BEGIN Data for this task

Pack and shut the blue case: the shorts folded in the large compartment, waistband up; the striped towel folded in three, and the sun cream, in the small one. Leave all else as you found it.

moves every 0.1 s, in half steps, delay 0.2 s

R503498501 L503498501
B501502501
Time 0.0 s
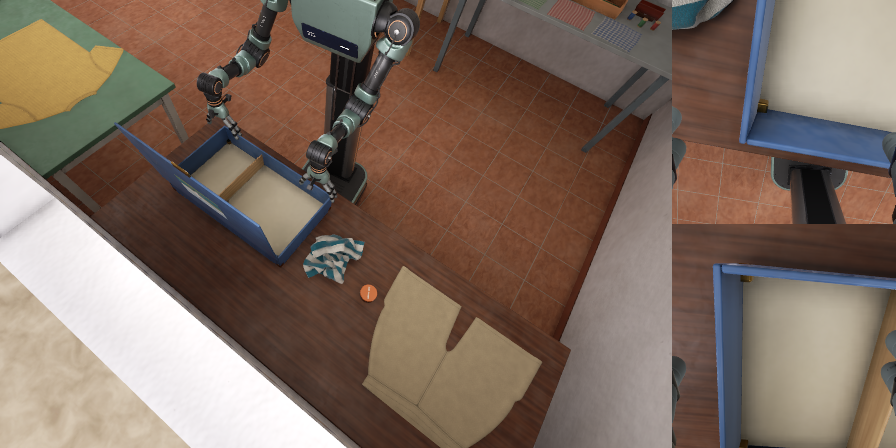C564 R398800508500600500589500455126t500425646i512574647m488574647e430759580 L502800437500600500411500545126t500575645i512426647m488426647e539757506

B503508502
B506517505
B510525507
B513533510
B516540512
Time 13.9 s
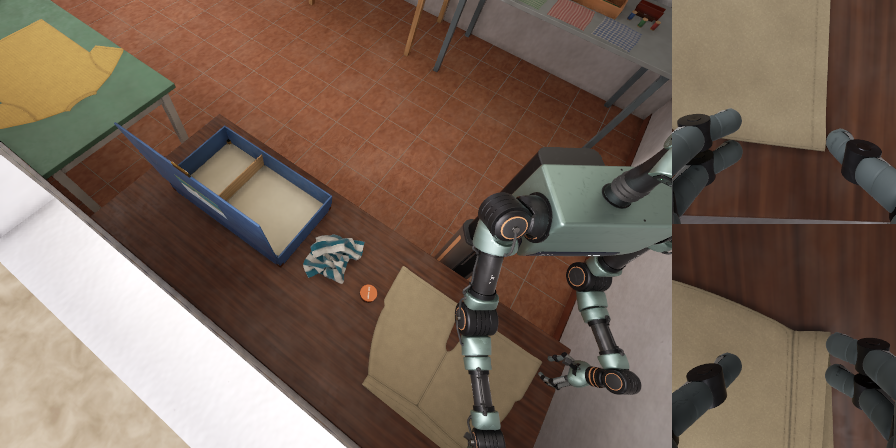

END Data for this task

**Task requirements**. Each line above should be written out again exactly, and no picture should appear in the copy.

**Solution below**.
Pack and shut the blue case: the shorts folded in the large compartment, waistband up; the striped towel folded in three, and the sun cream, in the small one. Leave all else as you found it.

moves every 0.1 s, in half steps, delay 0.2 s

R503498501 L503498501
B501502501
Time 0.0 s
C564 R398800508500600500589500455126t500425646i512574647m488574647e430759580 L502800437500600500411500545126t500575645i512426647m488426647e539757506

B503508502
B506517505
B510525507
B513533510
B516540512
Time 13.9 s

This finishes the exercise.